Derek sipped more of the scotch. “You’ve managed to avoid my question.”

“I asked for the chance to work out here.”

“Fresh out of Desert Storm and you want this? Go be a field soldier again?”

“I’m considering going into the private sector or to an NGO. I’ve also got a party back in Minnesota urging me to run for the senate.”

“You’ve never struck me as being terribly political.”

“It’s not clear to me if the Minnesota Democratic Party thinks that’s a plus so they can boss me around.”

“Or ‘mold’ you into whatever they want,” Derek said, making finger quote marks around “mold.”

“That, too. But I’ve also been looking at some other things.”

“Like?”

“There’s an opening at State.”

“At Foggy Bottom?”

“Moscow, actually.”

“So this might educate you?”

“It gives me time to be away from the Army for a while. How about you, Derek? I was shocked when you retired. Make Colonel and promptly retire and join the Agency.”

“Thought it might be nice to stop killing people for a while.”

“How’s that working for you?”

“Okay, although Cuba was a near-disaster. And I have to say, the Agency seems entirely willing to use their agents as pawns in some political deal. That’s probably what happened in Cuba. They didn’t expect me to succeed with the mission, they just wanted to flush out a mole and I was bait. I’m lucky I’m not rotting in a cell in Havana.”

“Doesn’t sound like you’re completely happy with the Agency.”

Derek finished his scotch and held it out for more. “Safe to say. We’ll see how things go in Afghanistan.”
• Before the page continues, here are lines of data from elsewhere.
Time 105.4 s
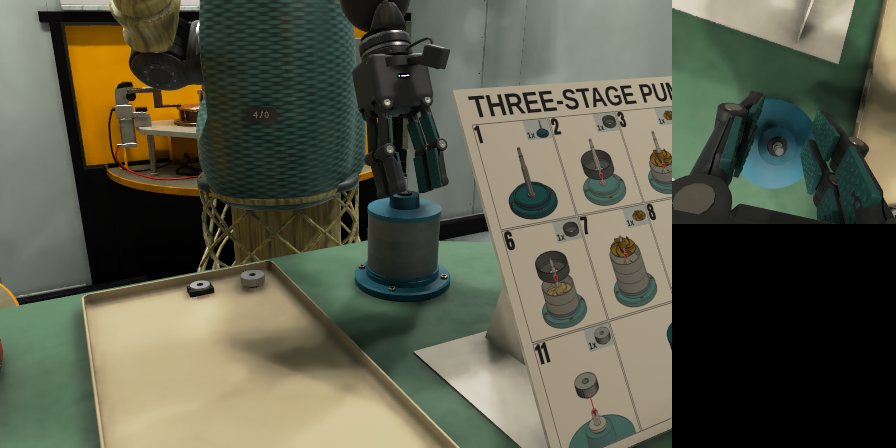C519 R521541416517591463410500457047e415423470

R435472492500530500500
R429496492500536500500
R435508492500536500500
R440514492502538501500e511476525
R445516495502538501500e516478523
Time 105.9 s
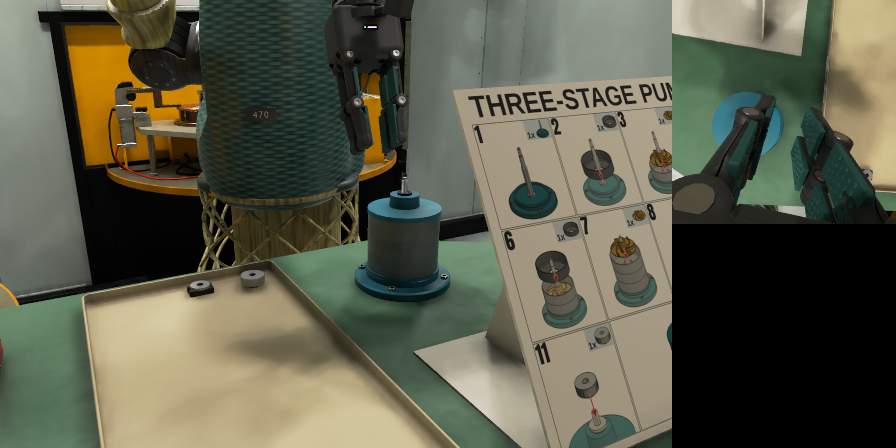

Johnston poured two fingers in each of their glasses. They clinked glasses and Johnston said, “This we’ll defend.” It was the Army’s official motto.

Derek had been Army Special Forces, a Green Beret. “
De oppresso liber
.” To free the oppressed, the Special Forces’ motto. He drank.

The general grinned. “What’s the CIA’s motto?”

“We’re so secret we don’t even know how fucked up we are.”

Roaring with laughter, Johnston said, “I’ll drink to that.”